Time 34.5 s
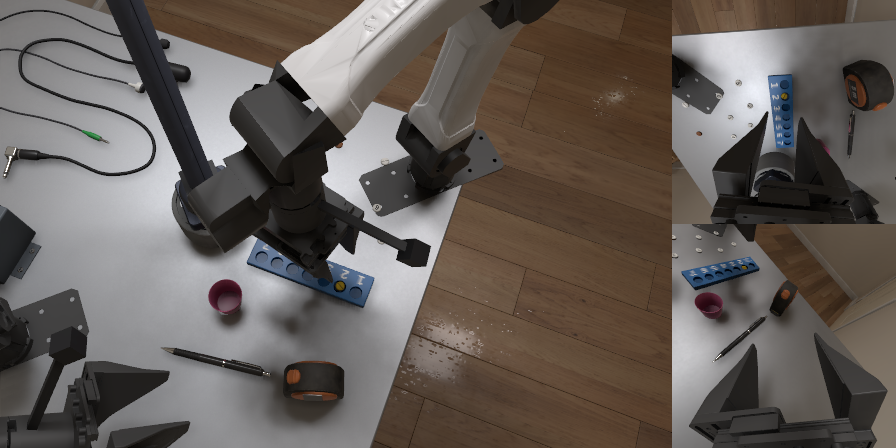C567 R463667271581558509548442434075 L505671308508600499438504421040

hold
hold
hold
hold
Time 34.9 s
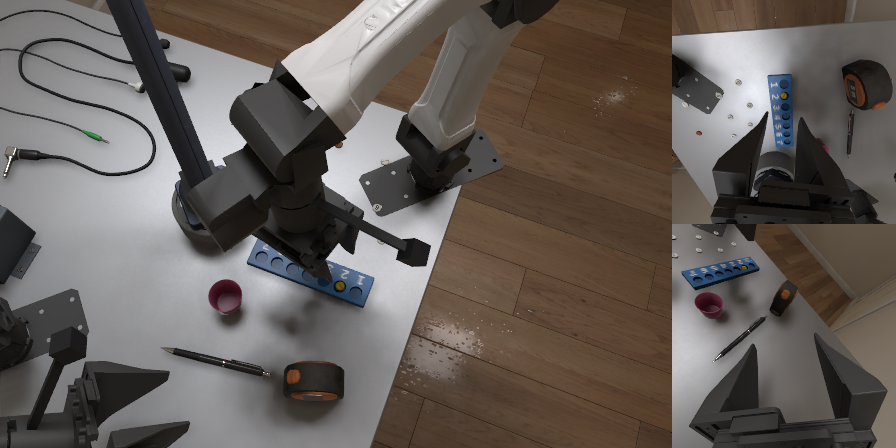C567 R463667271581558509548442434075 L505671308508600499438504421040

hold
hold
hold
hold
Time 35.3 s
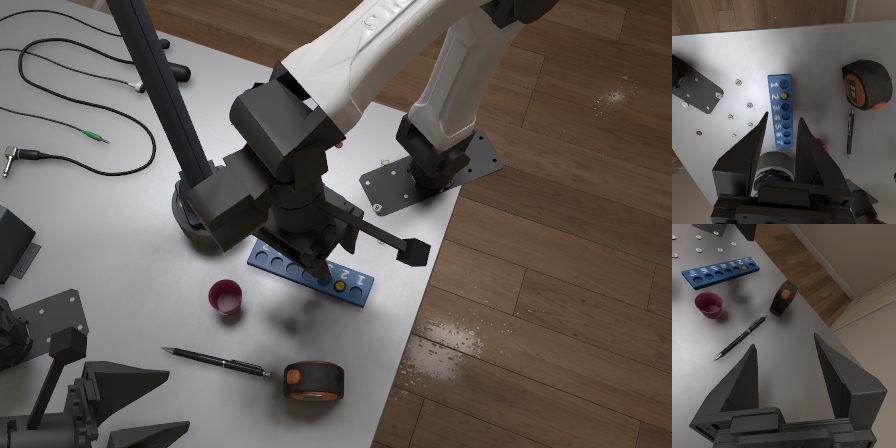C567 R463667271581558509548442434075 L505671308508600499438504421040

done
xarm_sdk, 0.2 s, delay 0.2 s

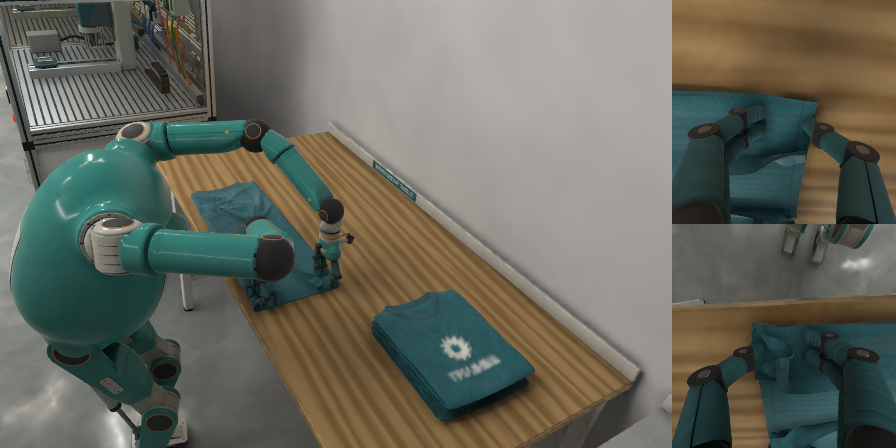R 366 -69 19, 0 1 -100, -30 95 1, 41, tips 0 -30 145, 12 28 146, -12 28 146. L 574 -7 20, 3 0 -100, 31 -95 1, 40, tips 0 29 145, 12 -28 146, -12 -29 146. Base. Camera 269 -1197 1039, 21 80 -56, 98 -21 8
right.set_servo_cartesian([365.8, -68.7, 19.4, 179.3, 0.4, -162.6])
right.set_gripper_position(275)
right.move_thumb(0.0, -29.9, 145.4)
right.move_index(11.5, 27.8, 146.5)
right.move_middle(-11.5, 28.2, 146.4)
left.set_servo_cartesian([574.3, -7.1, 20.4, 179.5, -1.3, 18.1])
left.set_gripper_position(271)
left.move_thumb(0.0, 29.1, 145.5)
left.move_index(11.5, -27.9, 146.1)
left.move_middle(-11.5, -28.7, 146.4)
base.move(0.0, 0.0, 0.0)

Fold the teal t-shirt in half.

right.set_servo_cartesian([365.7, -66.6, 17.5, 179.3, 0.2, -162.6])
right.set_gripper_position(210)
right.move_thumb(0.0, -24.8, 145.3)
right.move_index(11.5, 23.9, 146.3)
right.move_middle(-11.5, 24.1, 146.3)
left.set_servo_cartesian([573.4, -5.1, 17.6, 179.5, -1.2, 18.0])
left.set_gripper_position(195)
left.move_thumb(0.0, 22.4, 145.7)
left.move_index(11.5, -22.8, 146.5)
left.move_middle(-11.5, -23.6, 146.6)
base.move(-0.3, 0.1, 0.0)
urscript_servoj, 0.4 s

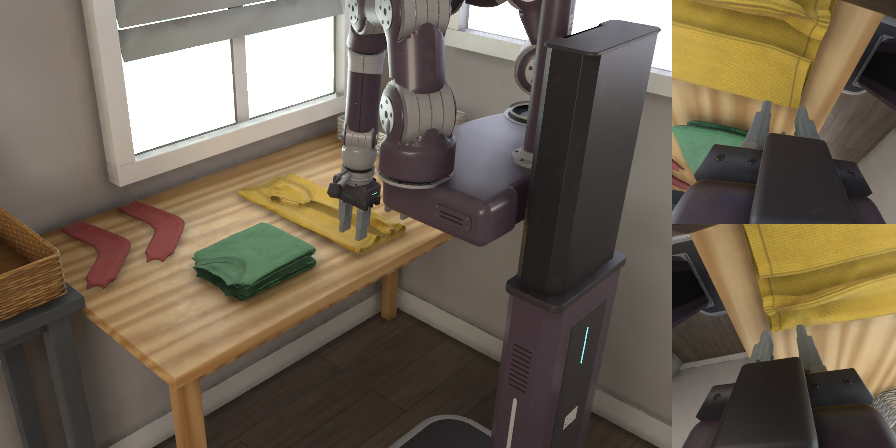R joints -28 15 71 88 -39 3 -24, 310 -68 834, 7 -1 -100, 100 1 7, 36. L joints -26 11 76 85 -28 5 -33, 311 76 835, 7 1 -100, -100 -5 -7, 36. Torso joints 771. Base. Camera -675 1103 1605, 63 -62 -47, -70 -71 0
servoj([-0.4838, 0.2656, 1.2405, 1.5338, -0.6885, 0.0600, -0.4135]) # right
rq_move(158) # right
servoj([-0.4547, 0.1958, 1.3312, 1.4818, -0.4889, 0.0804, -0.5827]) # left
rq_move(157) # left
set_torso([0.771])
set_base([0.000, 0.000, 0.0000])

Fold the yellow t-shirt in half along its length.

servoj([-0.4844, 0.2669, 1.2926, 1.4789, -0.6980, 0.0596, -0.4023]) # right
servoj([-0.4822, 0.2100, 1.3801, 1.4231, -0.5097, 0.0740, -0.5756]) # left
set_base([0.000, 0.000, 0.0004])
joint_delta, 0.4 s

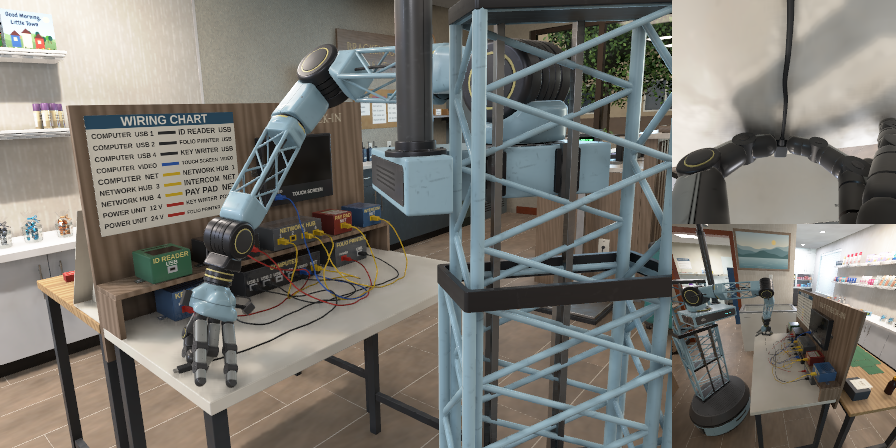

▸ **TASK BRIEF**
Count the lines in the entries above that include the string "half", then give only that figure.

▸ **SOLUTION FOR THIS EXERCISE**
2